3)I wish that you could talk about my baby more than once. The truth is if you do, it reassures me that you haven't forgotten him and that you do care and understand.
4)I wish you wouldn't think that I don't want to talk about my baby. The truth is that I love my baby and need to talk about him.
5)I wish you could tell me you are sorry my baby has died and that you are thinking of me. The truth is it tells me you care.
6)I wish you wouldn't think what has happened is one big bad memory for me. The truth is the memory of my baby, the love I feel for my baby, the dreams I had and the memories I have created for my baby are all loving memories. Yes, there are bad memories too but please understand that it's not all like that.
7)I wish you wouldn't pretend that my baby never existed. The truth is we both know I had a baby growing inside of me.
8)I wish you wouldn't judge me because I am not acting the way you think I should be. The truth is grief is a very personal thing and we are all different people who deal with things differently.
9)I wish you wouldn't think if I have a good day I'm "over it" or if I have a bad day I am being unreasonable because you think I should be over it. The truth is there is no "normal" way for me to act.
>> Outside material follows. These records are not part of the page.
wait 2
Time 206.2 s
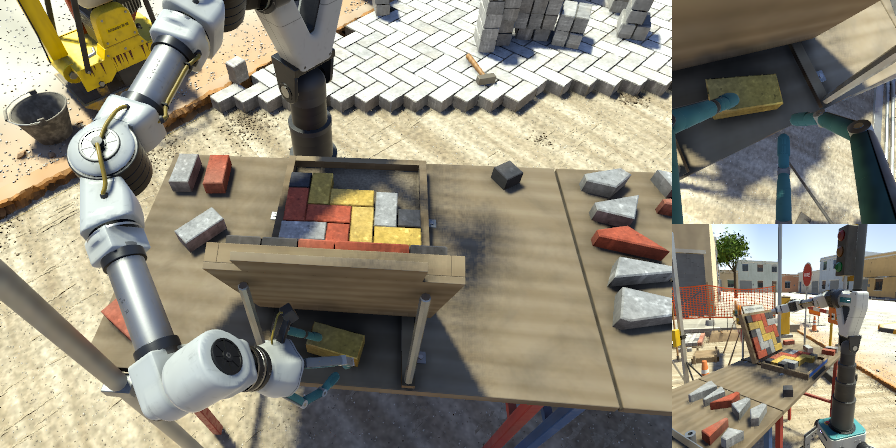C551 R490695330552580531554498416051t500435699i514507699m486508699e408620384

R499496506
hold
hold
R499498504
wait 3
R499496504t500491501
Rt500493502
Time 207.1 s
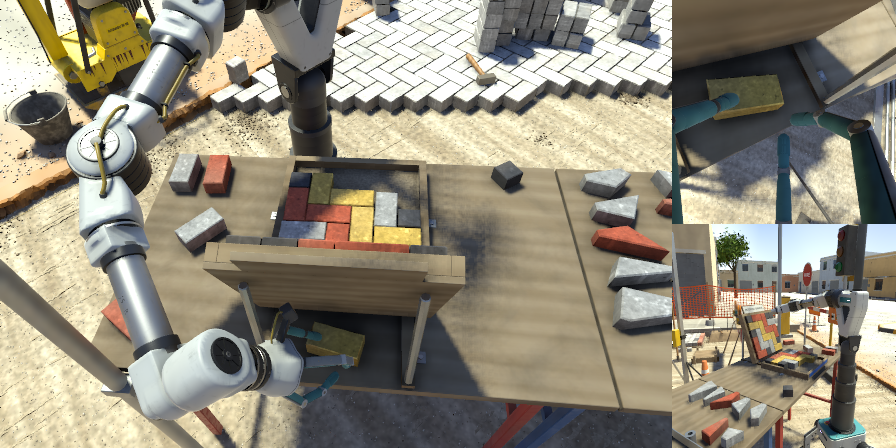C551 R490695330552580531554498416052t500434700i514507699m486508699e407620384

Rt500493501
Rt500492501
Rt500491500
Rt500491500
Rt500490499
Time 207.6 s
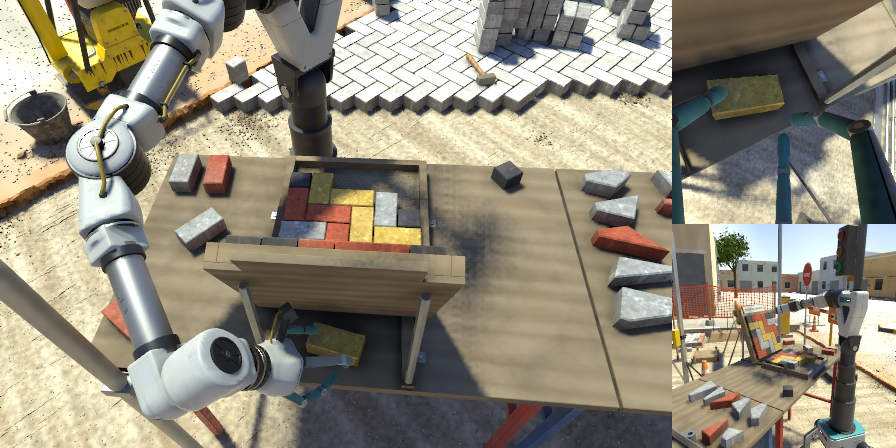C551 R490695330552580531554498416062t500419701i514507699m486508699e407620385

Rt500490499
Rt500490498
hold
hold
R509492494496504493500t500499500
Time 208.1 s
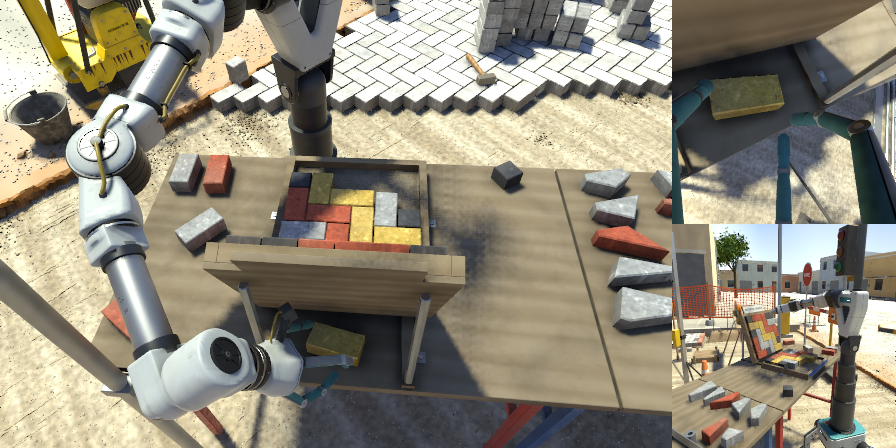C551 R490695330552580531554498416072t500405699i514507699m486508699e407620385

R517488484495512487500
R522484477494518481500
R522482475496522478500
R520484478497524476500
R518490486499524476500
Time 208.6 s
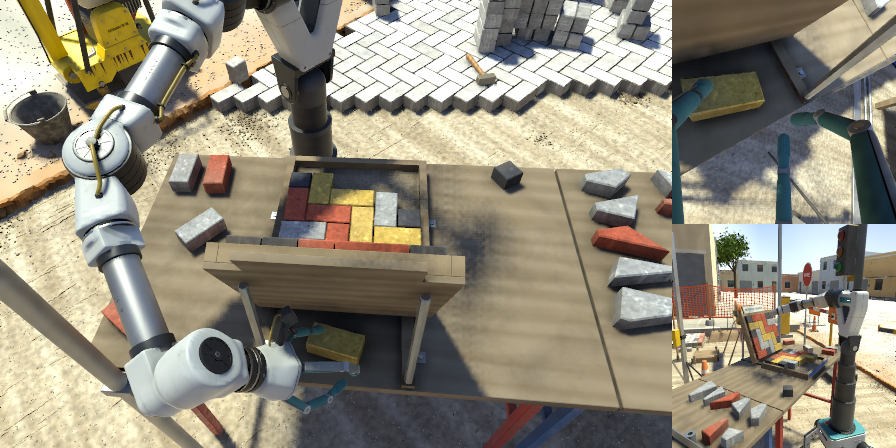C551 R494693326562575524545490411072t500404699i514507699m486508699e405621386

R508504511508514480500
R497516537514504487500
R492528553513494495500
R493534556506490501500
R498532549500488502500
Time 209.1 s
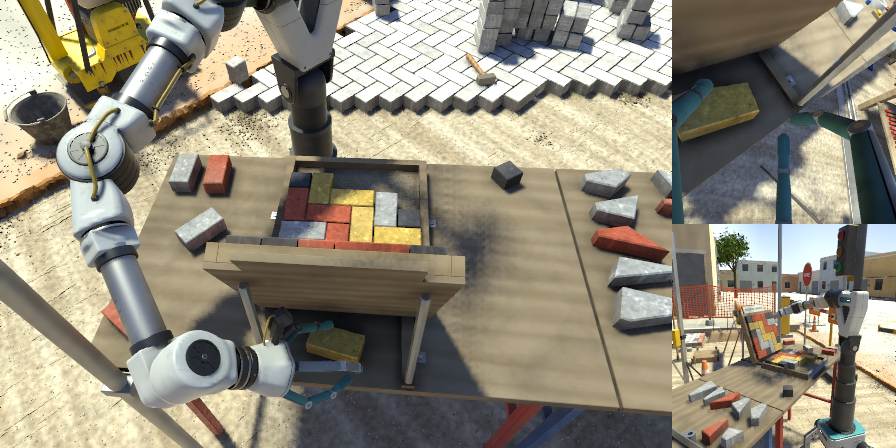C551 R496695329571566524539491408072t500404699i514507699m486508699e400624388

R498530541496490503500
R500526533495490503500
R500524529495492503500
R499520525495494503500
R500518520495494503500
10)I wish you wouldn't stay away from me. The truth is losing my baby doesn't mean I'm contagious. By staying away you make me feel isolated, confused and like it's my fault.
11) I wish you wouldn't expect my grief to be "over and done with" in a few weeks, months, or years for that matter. The truth is that it may get easier with time but I will never be "over this".
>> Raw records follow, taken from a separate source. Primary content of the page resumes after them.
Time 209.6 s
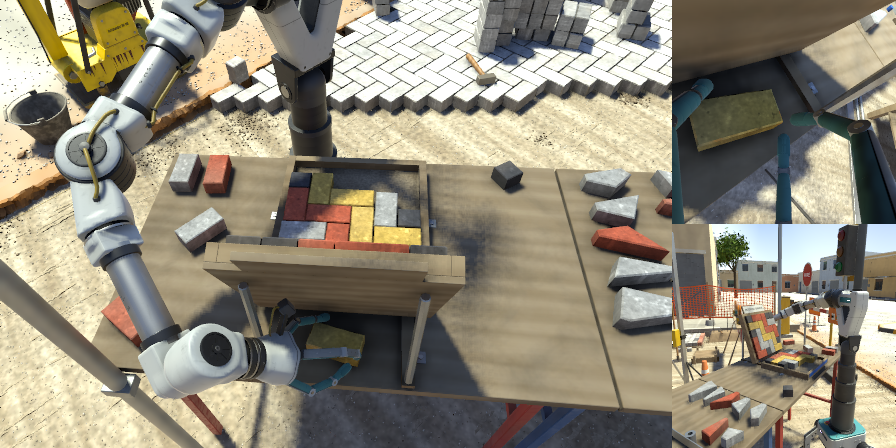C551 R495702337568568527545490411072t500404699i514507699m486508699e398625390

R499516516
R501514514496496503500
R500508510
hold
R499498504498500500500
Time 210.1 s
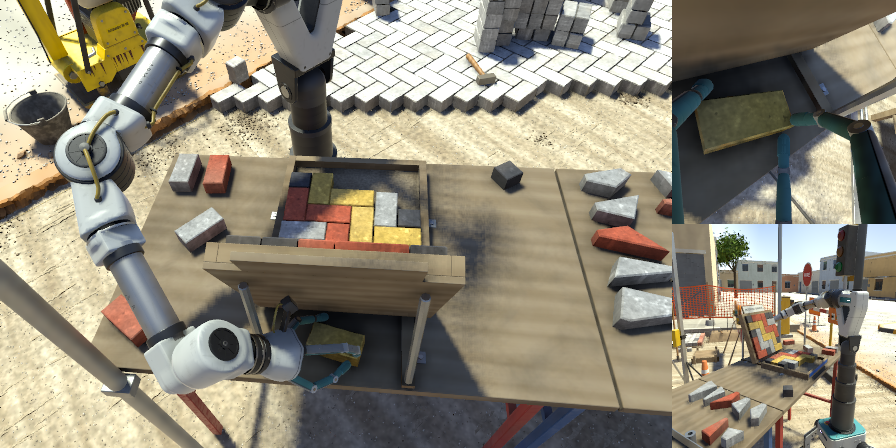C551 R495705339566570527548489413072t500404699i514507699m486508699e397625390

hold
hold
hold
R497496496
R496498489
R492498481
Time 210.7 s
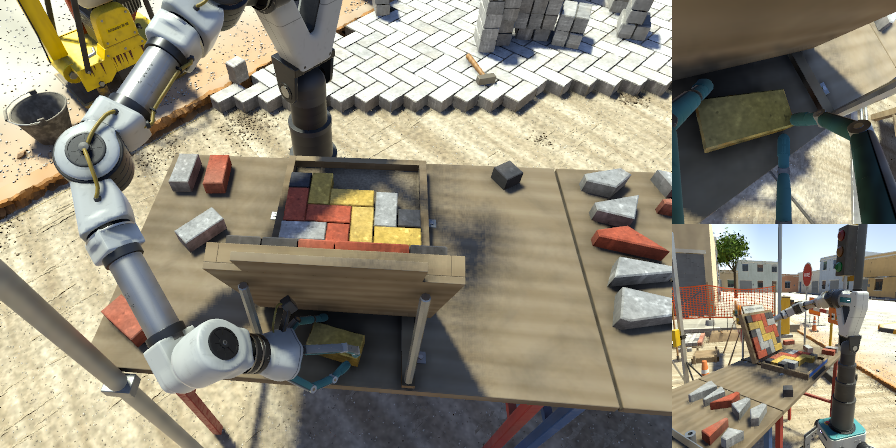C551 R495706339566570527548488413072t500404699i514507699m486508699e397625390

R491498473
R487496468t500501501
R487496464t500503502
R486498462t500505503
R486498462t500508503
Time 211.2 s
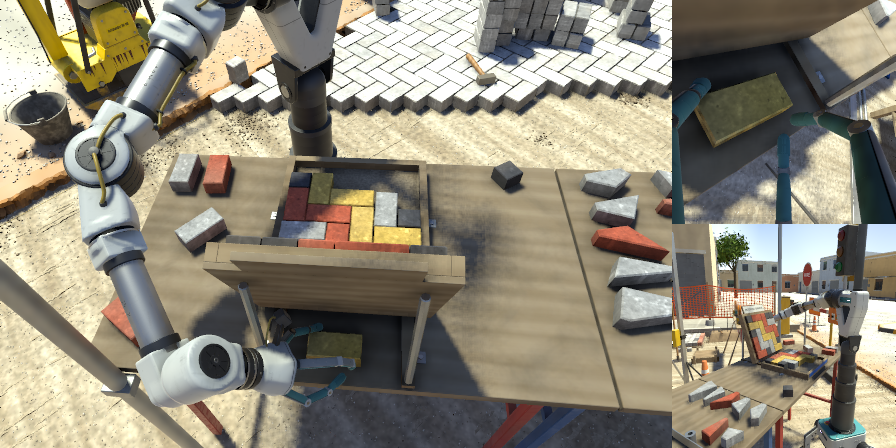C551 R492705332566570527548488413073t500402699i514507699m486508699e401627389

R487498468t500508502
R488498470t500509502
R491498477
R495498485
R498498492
12) I wish you wouldn't think that my baby wasn't a real baby and it was blood and tissue or a fetus. The truth is my baby was a human life. He had a soul, heart, body, legs, arms and face. I have seen my baby's body and face. My baby was a real person.
13) My baby's birthday, Mothers Day, celebration times, the day my baby died and the day my baby was delivered are all important and sad days for me. The truth is I wish you could tell me by words or by letter you are thinking of me on these days.
14)I wish you would understand that losing my baby has changed me. The truth is I am not the same person I was before and will never be that person again. If you keep waiting for me to get back to "normal" you will stay frustrated. I am a new person with new thoughts, dreams, beliefs and values. Please try to get to know the real me --- maybe you'll still like me.
15) I wish you wouldn't tell me to have another baby. The truth is that I want the baby I lost and no other baby can replace him. Babies aren't interchangeable.
16) I wish you wouldn't feel awkward or uncomfortable talking about my baby or being near me. When you do, I can see it. The truth is it's not fair to make me feel uncomfortable just because you do.
17) I wish you wouldn't think that you'll keep away because all my friends and family will be there for me. The truth is, everyone thinks the same thing and I am often left with no one.
18) I wish you would understand that being around pregnant women is uncomfortable for me.*
19)I wish you wouldn't say that it's natures way of telling me something was wrong with my baby. The truth is my baby was perfect to me no matter what you think nature is saying.